My special thanks to the wonderful team of Chef Kamal Sen, Hardik Narang, Akanksha Dean, Hitesh and others who were so eager to learn this new cuisine and recreate these old dishes for the festival. God bless you all. 
#memsahibskitchen #K3 #JWMarriotHotelNewDelhiAerocity

Thursday, July 20, 2017

BRIDGET WHITE-KUMAR - Reminiscing and recreating heritage

A lovely feature by Divya Chandra on my recent Culinary Workshop in Coimbatore in THE HINDU dated 20/07/2017
THE HINDU 20/07/2017FOOD
Reminiscing and recreating heritage…/award-winning…/article19315262.ece
JULY 20, 2017 14:57 IST
Award-winning cookbook writer Bridget White Kumar took her audience on an informative and mouthwatering tour of Anglo-Indian cuisine
Bridget White Kumar, an expert on Anglo-Indian cuisine and an award-winning author, was recently in town to curate and develop a menu for an upcoming property of VM Hospitality. A handful of us were lucky enough to dine on some of the sumptuous dishes cooked by her during the process and also get an introduction to Anglo-Indian food.
“In terms of cuisine, besides British and Indian heritage, Anglo-Indian also includes those with Portuguese, French or Dutch heritage. The Portuguese have contributed a lot to the culinary landscape of India. They are the ones who brought vinegar, coriander, tomatoes, potatoes and chillies to India. And in exchange we gave them pepper and other spices”, remarked Kumar. Vindaloo from Goa is a fine example of Portuguese involvement, with a heavy dose of vinegar in it.
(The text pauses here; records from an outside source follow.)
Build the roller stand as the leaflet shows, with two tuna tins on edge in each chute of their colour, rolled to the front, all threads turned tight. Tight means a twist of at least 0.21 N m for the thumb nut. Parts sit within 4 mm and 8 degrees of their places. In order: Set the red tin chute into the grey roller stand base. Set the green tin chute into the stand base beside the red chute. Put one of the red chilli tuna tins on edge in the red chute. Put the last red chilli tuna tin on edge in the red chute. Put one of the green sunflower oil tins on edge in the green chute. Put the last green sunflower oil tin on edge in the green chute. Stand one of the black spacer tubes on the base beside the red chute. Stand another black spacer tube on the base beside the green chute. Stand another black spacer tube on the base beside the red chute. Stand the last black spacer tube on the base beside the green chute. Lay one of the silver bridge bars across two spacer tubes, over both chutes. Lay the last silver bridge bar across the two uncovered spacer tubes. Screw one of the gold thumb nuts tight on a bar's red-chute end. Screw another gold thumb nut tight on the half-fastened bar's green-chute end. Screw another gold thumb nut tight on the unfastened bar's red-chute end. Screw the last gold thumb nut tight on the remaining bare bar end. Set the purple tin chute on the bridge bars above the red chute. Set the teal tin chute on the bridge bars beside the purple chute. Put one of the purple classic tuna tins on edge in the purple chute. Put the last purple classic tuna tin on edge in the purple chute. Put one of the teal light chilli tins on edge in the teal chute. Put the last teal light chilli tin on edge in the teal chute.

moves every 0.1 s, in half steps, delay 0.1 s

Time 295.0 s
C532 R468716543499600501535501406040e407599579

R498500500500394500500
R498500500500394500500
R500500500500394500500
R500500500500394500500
Our meal started with the Dak Bungalow Dry Chicken, which is a throwback to the days of the traveller’s bungalows along postal routes in the north of India. Although some of the dishes looked fiery red, they were mildly spiced and easy on the stomach. “We use spices very judiciously. The number of ingredients in a dish is kept minimal so that the diner can taste every ingredient individually. Our dishes are simple and my recipes are easy to follow,” said Kumar.
In the last decade or so, Anglo-Indian restaurants have been popping up in the big metros in India. “In 2004, I published my first book. Now I have six books in total. On popular demand, I have also published a book with only vegetarian recipes. Anglo-Indians living around the world are buying my books to recreate fond memories from their childhoods”, said a beaming Kumar, who is happy to be part of this revival movement. She is striving to preserve an important element in the heritage of the Anglo-Indian community, for future generations to reminisce, appreciate and recreate.
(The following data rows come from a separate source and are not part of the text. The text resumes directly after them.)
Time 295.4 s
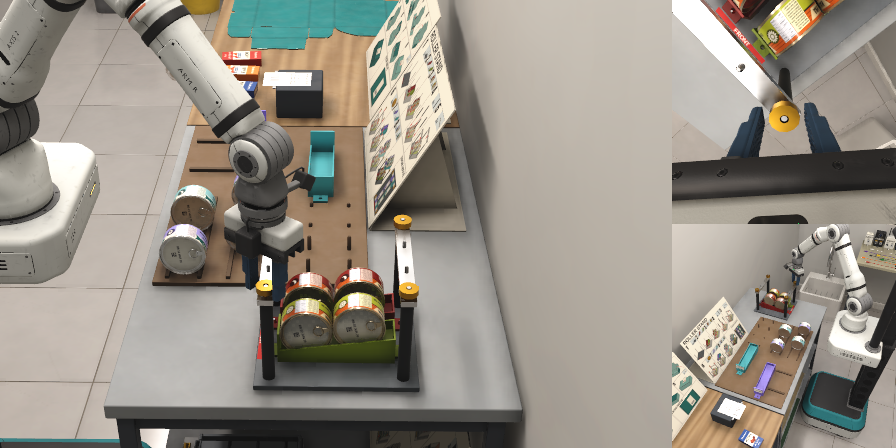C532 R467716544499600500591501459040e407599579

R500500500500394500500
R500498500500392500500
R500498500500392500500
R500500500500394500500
“I work with club chefs to prepare roasts and puddings during the Christmas season in Bangalore,” noted Kumar. The old clubs that were started during the British period still hold on to their tradition of sit-down dinners, served with fine cutlery and crockery and a continental menu tweaked to Indian taste buds.
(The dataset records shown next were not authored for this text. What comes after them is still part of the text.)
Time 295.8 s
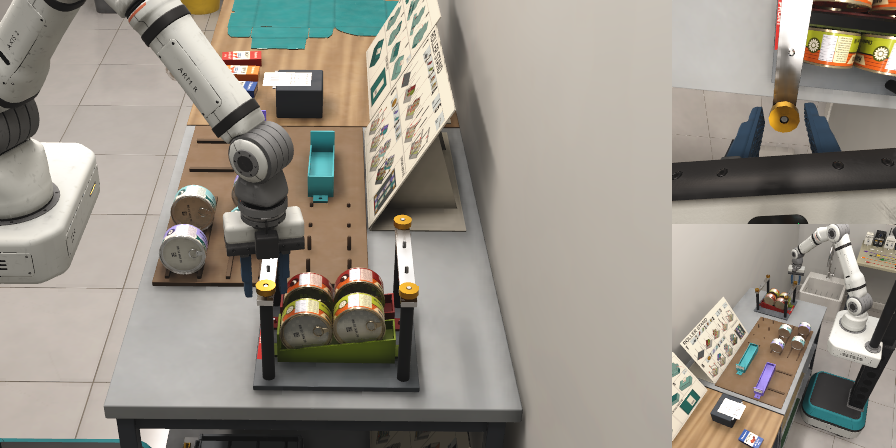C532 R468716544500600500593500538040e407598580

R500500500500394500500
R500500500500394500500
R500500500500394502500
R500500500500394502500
The Railway Mutton Curry is a signature dish. “Many Anglo-Indians worked as pilots and guards on trains in colonial times. The meat was cooked with extra spices and vinegar so that it would last longer as they spent long hours on the line and hence the name Railway Curry”, explained Kumar. Cutlets and croquettes are also popular.
Many of the names of Anglo-Indian dishes have an interesting history. The name Bad Word Curry was born since some of traditionalists refused to use the word ‘Ball’ in Ball Curry! A dish with lady’s finger is called Bandecoy, derived from the Kannada and Telugu words for Lady’s Finger: Bendekai. The famed Mulligatawny Soup derives its name from the Tamil term Milagu Thanni.
We were also served Devil’s Chutney that looked bright red and fiery but was in fact sweet, tangy and only mildly hot. Devil’s Chutney is made by puréeing raisins along with vinegar and chilli.
The final plate that arrived was a light and buttery Bread Pudding with a generous topping of shaved almonds and roasted raisins. It was among one of the best bread puddings I have ever tasted.
The afternoon ended with Kumar signing my copy of her international award-winning cookbook, Anglo-Indian Cuisine: A legacy of flavours from the past.